Designing Education Experiences that Motivate, Engage and Endure

Michael Dennin, Vice Provost for Teaching and Learning and Dean, Division of Undergraduate Education, UC Irvine

Michael Dennin, Vice Provost for Teaching and Learning and Dean, Division of Undergraduate Education, UC Irvine

Drawing on experience as a youth coach, Michael emphasizes learning by doing and celebrating successes. He designs educational experiences that help students understand what works, providing clear goals, engagement activities and feedback. His approach combines active learning, iterative improvement and guidance to foster meaningful outcomes in undergraduate education.

Most of my key insights come from experiences as a youth coach. Two central elements of my approach are: (1) people learn by doing and (2) people need more feedback on what they are doing well than on what they are doing wrong. For the first one, college has always been designed for students to learn independently and in groups. The traditional lecture has been a small part of the learning effort. At its core, active learning is about teaching students how to do the work needed to learn. For the second one, mistakes are usually obvious because things do not “work out”. But when things fail, it is often not obvious what was “right” about the attempt. In order to learn from the failure, students need to know both the correct and incorrect actions, so informing them of what was correct is critical.

Unfortunately, there is no shortcut to understanding what improves outcomes. There is only the constant cycle of making incremental changes and evaluating changes in outcomes. For some changes, we already have good evidence of effectiveness. For others, we rely on lessons from past students to make educated guesses, but we still test the resulting outcomes. Part of the challenge is helping students to understand the connections between their actions and the outcomes they want. Sometimes, students seek “time-saving” approaches for skills that fundamentally take time to learn. In the end, there is no substitute for doing the work needed to learn.

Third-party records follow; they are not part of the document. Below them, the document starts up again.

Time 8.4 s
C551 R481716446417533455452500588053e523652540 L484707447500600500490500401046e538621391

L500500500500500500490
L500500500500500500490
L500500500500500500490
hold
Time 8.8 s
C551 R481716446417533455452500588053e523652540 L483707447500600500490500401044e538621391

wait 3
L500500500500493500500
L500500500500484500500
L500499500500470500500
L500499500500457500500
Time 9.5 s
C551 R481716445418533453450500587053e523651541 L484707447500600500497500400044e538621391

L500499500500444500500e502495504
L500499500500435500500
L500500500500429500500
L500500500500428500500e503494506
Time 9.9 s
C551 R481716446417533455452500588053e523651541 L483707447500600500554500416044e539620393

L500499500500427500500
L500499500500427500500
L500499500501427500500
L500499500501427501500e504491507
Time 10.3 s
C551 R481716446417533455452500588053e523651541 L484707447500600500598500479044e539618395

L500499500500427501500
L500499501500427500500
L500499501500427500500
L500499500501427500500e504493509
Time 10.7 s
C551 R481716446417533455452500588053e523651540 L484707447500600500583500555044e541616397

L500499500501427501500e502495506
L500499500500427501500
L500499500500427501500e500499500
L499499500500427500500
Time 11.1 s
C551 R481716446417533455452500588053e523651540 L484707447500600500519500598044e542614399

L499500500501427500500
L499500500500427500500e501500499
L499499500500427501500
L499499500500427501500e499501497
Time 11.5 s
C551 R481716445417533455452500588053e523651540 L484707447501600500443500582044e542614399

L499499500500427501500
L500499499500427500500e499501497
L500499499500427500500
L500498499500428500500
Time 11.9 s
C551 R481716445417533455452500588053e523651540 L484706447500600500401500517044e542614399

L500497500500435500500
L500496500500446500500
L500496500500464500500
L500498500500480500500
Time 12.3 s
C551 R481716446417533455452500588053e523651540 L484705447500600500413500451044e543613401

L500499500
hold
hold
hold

This is where the lessons learned on the importance of diverse approaches come into play. Coordination and common goals matter, but the research shows that diversity improves outcomes and that applies to the academic experience as well. Supporting faculty in their innovative approaches and empowering them to reach their full creative potential is the best way to save money and improve policies.

Giving Faculty Space to Innovate and Lead

One of the most important lessons is to give people the room to be creative. Even if things do not work out, the attempt provides learning that helps move quickly to the next thing. It’s also important to remember that all technologies are tools. We must understand them, and then leverage them in the best way possible. At the end of the day, the role of instructors is to design an educational experience and then provide students with guidance through that experience. The experience needs to include clear articulation of the goals of what is to be learned and how each activity contributes to the goal, sources of information, opportunities for engagement and feedback on the activities. The internet and video technology has transformed how we deliver resources, information. Now, large language models are changing how feedback is provided to students. If used well, they can scale feedback and give students more of it.

I think the biggest challenge is helping faculty (instructors more broadly) understand their critical role in the education process. At its core, we are education experience designers and researchers. At our best, we understand what students need to learn, design experiences that optimize that learning, evaluate how well those experiences work and motivate students to engage in them. This is basically what coaches do. Even if the tools change, these central roles do not. The danger comes when we equate the experience we have previously designed, such as lectures, for the central element, when the core is the design of the experience.